A trajetória do grupo da zona leste de Porto Alegre, que começou com assaltos, antes da migração para o tráfico de drogas, inclui um período em que agiam como braço armado de outra facção, Os Manos, do Vale do Sinos, cometendo homicídios por encomenda e mediante pagamento.


A partir do início dos anos 2010, com planos de crescimento, os líderes decidiram transformar seu negócio em uma facção de fato, com o tráfico como atividade principal. A expansão ocorreu de duas formas principais: a cooptação de donos de bocas de fumo que agem de forma individual e a tomada de pontos de vendas de drogas na base da intimidação ou da violência, com homicídios e até chacinas, inclusive de inocentes.


Esse segundo método acabou provocando reação de parte das facções rivais. Para combater os "toma bocas", como os Bala na Cara ficaram conhecidos pelos inimigos, no início de 2016, foi criada a coalizão de grupos ligados às drogas e, até então, independentes. A união teve como base a quadrilha dos V7 — criada na Vila 27, no bairro Santa Tereza, zona sul da Capital, também na década passada.


À coalizão, foi dado o nome de Anti-Bala. Em sua primeira ação, já ficou explícito que usaria o mesmo expediente dos rivais: a extrema violência. Em janeiro daquele ano, sequestrou o jovem Jeferson Lapuente, 22 anos, que seria integrante dos Bala na Cara, e o decapitou. O corpo, enrolado por um edredom com os dizeres "Bala nos Bala", foi deixado no bairro Mario Quintana. A cabeça, dentro de uma caixa, foi largada no bairro Bom Jesus. O recado foi nítido e a guerra estava decretada.


A partir daquela morte, Porto Alegre e cidades próximas, ao longo de 2016 e 2017, tiveram, pelo menos, 16 casos de decapitações e esquartejamentos. O número de homicídios disparou. De acordo com Atlas da Violência, levantamento realizado pelo Instituto de Pesquisa Econômica Aplicada (Ipea) e pelo Fórum Brasileiro de Segurança Pública, com dados de 2016, Viamão, com 77,1 casos de homicídios para cada 100 mil habitantes, foi a 21ª cidade mais violenta do país. Alvorada, com 71,8, ficou em 30º lugar. Também apareceram no indesejado ranking dos cem municípios mais violentos Porto Alegre (66º, com 58,1) e Sapucaia do Sul (98º, com 50,4).


A Capital teve recorde de assassinatos em 2016. Foram 722 ocorrências e 792 vítimas, de acordo com cifras oficiais. O número pode ter sido maior, pois muitos corpos da guerra do tráfico não são localizados.
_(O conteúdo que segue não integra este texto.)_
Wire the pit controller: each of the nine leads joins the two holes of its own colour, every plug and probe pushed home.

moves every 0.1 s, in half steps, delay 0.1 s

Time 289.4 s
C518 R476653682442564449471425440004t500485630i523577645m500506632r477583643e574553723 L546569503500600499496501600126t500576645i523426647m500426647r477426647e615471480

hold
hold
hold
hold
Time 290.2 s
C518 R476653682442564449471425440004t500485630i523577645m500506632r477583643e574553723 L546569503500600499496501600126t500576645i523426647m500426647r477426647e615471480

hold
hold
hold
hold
Diante das elevadas taxas de violência, autoridades decidiram adotar medidas mais severas no combate ao crime.


Em janeiro de 2017, quando foi preso no Paraguai, Jackson Peixoto Rodrigues, o Nego Jackson, 36 anos, apontado como um dos líderes dos Anti-Bala (a partir de um núcleo do bairro Vila Jardim), foi enviado para uma penitenciária federal. O mesmo destino foi dado, dois meses depois, a José Dalvani Nunes Rodrigues, o Minhoca, 36 anos, apontado como líder dos Bala na Cara na Vila Safira, no bairro Mario Quintana.


As duas transferências serviram como balão de ensaio para a Operação Pulso Firme que, em julho de 2017, determinou a remoção de outros 27 presos que, de acordo com investigações, ocupam posições chave em facções do Estado. Os casos de homicídio caíram na Capital em 2017: foram registradas 585 ocorrências com 666 vítimas. A queda acentuou-se em 2018 para 458 casos e 539 mortes.


A tendência de redução nos assassinatos está sendo mantida em 2019. Principalmente naqueles cometidos com crueldade. Mas as facções não foram desarticuladas. Em busca de novos mercados, expandiram-se para o Interior. Além disso, passaram a disputar o mercado excedente não atendido pela liberação da maconha no Uruguai. Com isso, aumentaram os homicídios no país vizinho.


Mesmo que os órgãos de segurança tenham intensificado o combate ao crime organizado, atacando principalmente a lavagem de dinheiro, os grupos mantêm o poderio bélico e seguem faturando com o tráfico de drogas e crimes relacionados.


É um barril de pólvora que pode ser detonado a qualquer momento.